Jawaban yang benar adalah: C. QS. Ali Imran 104.

Dilansir dari Ensiklopedia, muhammadiyah berdiri pada 8 dzulhijjah 1330 h. ada beberapa faktor yang mendorong k. h. ahmad dahlan untuk mendirikan muhammadiyah. di antaranya ayat al-qur’an yang menginspirasi berdirinya muhammadiyah. di antara ayat-ayat yang menginspirasi muhammadiyah bergerak di amal usaha pendidikan dan sosial adalah QS. Ali Imran 104.

Baca juga:  Berikut yang bukan pukulan tangan terbuka adalah?

Pembahasan dan Penjelasan

Menurut saya jawaban A. QS Ali Imran 110 adalah jawaban yang kurang tepat, karena sudah terlihat jelas antara pertanyaan dan jawaban tidak nyambung sama sekali.

Menurut saya jawaban B. QS Al-Maidah 104 adalah jawaban salah, karena jawaban tersebut lebih tepat kalau dipakai untuk pertanyaan lain.

Menurut saya jawaban C. QS. Ali Imran 104 adalah jawaban yang paling benar, bisa dibuktikan dari buku bacaan dan informasi yang ada di google.

Menurut saya jawaban D. QS. Lukman 12 adalah jawaban salah, karena jawaban tersebut sudah melenceng dari apa yang ditanyakan.

Menurut saya jawaban E. QS. Al-Maun adalah jawaban salah, karena setelah saya coba cari di google, jawaban ini lebih cocok untuk pertanyaan lain.

Kesimpulan

Dari penjelasan dan pembahasan serta pilihan diatas, saya bisa menyimpulkan bahwa jawaban yang paling benar adalah C. QS. Ali Imran 104.

Baca juga:  Jumlah ketukan not di bawah adalah?

Jika anda masih punya pertanyaan lain atau ingin menanyakan sesuatu bisa tulis di kolom kometar dibawah.

Ada surat pendek yang paling disenangi makmum kalau surat itu dibaca iman shalat tarawih, yaitu surat Wal-Ashri [Al-Ashr]. Surat ini ternyata diajarkan oleh Kyai Dahlan kepada murid-muridnya selama 7 bulan.

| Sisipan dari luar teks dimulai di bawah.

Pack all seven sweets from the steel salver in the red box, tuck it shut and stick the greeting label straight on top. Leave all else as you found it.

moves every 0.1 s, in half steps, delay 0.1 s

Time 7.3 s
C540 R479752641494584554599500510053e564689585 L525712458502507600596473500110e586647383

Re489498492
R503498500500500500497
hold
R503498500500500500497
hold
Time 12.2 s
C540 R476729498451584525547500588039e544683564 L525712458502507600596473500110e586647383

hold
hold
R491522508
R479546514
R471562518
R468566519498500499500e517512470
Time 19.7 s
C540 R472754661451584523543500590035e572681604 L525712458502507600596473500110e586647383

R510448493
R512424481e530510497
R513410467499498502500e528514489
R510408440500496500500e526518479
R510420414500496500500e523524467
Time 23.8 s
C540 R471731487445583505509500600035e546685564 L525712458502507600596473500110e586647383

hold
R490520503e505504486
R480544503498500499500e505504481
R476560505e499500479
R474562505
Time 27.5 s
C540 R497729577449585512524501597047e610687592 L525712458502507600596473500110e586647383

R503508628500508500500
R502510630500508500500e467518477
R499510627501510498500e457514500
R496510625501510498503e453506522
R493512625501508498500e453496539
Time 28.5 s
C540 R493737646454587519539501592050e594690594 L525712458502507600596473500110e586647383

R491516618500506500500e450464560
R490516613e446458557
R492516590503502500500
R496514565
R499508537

Dan nama Wal Ashri ini diabadikan dalam satu lembaga yaitu Pengajian Wal Ashri yang sampai sekarang masih ada.

Surah apa yang selalu diulang KH Ahmad Dahlan yang ditanyakan muridnya dan berapa ayat itu?

Al-Isra’ ayat 81.

Apa ayat Al Qur an yang menginspirasi kegiatan dakwah KH Dahlan?

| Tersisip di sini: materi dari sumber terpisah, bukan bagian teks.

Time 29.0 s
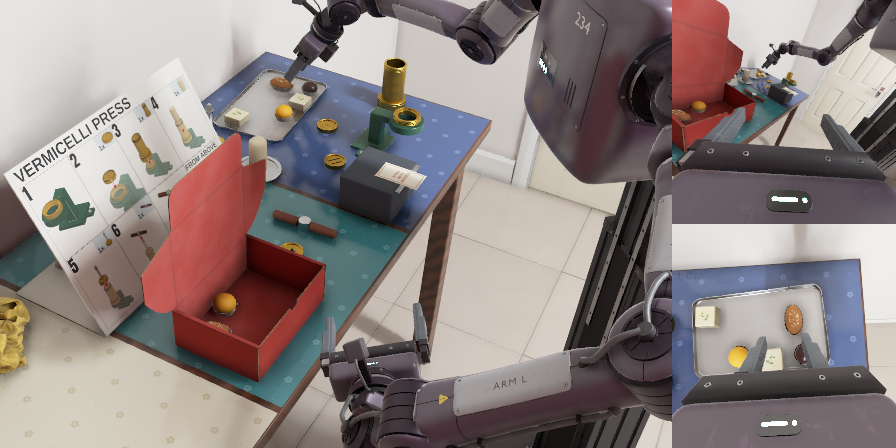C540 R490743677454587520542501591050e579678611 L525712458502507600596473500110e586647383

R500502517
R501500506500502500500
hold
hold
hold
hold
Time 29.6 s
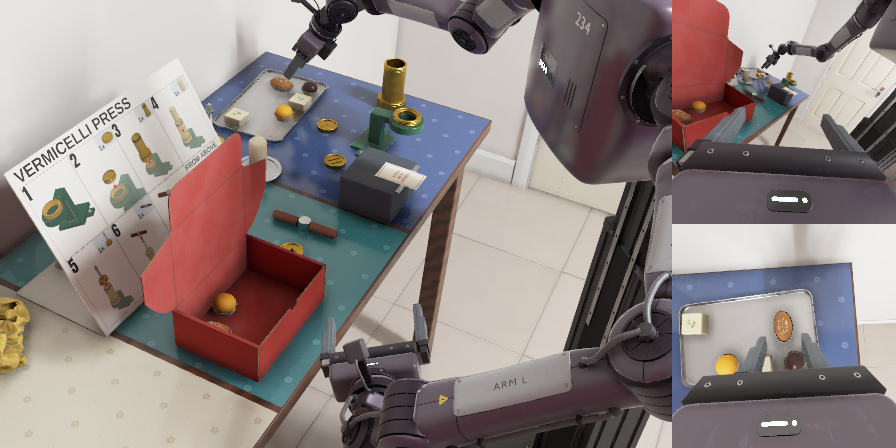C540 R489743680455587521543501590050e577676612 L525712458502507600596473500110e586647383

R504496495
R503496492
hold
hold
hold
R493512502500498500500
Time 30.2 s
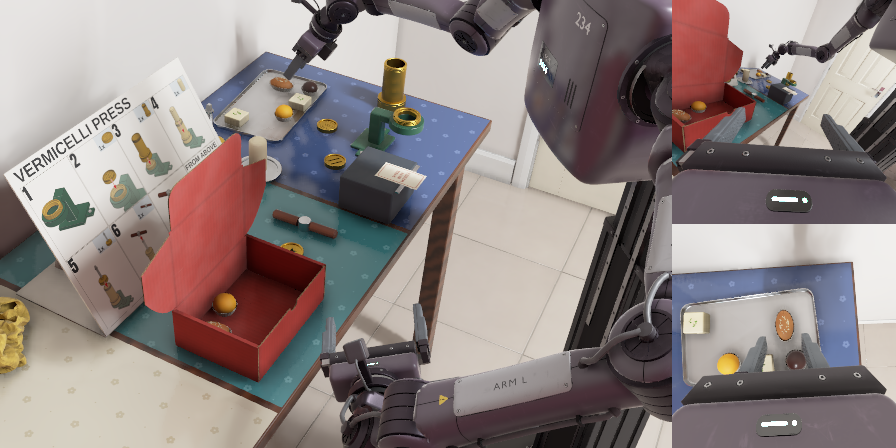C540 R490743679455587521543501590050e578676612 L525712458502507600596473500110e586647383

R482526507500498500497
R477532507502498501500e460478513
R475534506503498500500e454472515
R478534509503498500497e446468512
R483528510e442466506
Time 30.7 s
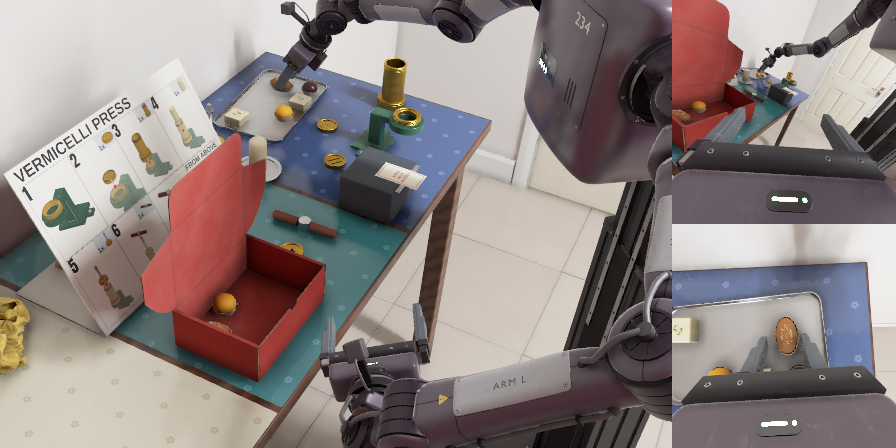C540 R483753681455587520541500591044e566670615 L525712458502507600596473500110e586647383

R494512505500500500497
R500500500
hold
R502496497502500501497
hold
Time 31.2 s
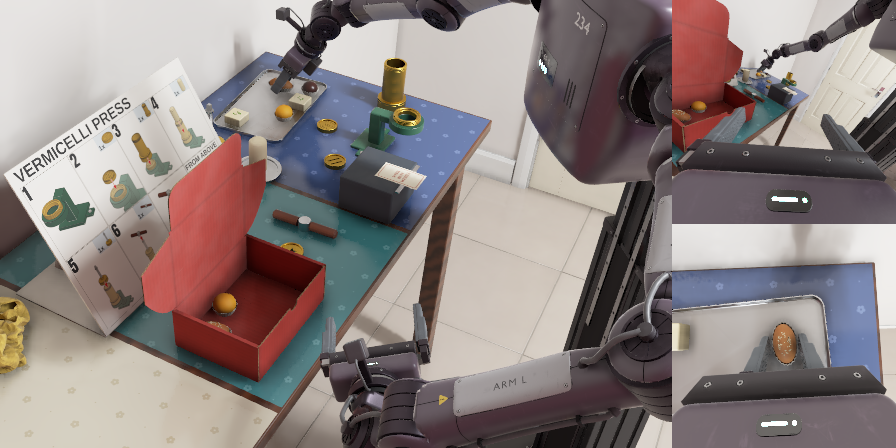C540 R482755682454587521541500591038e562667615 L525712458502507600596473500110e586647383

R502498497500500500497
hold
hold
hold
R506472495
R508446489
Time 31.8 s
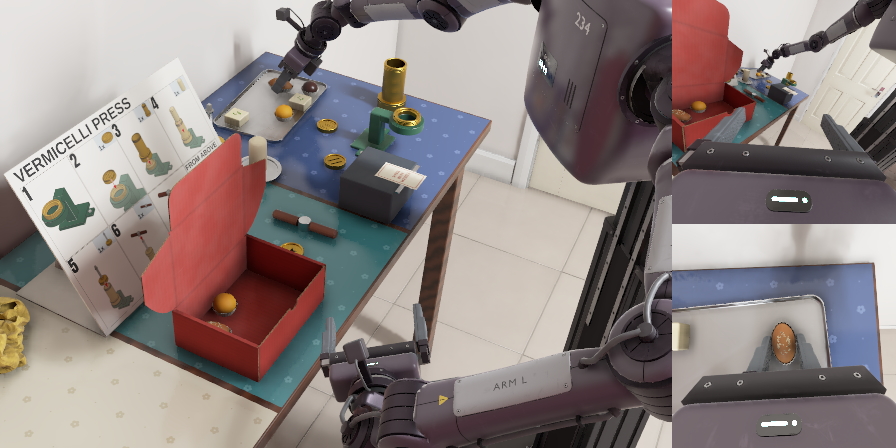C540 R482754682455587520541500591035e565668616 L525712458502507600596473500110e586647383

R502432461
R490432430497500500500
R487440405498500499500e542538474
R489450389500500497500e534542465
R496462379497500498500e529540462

Pemahaman KH. Ahmad Dahlan terhadap wahyu khususnya ayat 104, surat Ali Imron dan realitas sejarah telah mendorong Kyai mendirikan Muhammadiyah.

Surat Al Ma un surat ke berapa?

Surat Al Maun adalah surat ke-107 dalam Al-Qur’an dan terdiri dari tujuh ayat. Surat ini termasuk golongan surat Makiyah. Arti Al Maun adalah “barang-barang berguna”.

Ilmu apa saja yang dipelajari Kiai Dahlan sebutkan?

Menurut Dahlan, materi pendidikan yang diberikan adalah pengajaran Al-Qur’an dan Hadits, membaca, menulis, berhitung, Ilmu bumi, dan menggambar.

Apakah inti dari Surat Al Ma un yang dijadikan Muhammadiyah sebagai landasan untuk membangun karakter kepedulian?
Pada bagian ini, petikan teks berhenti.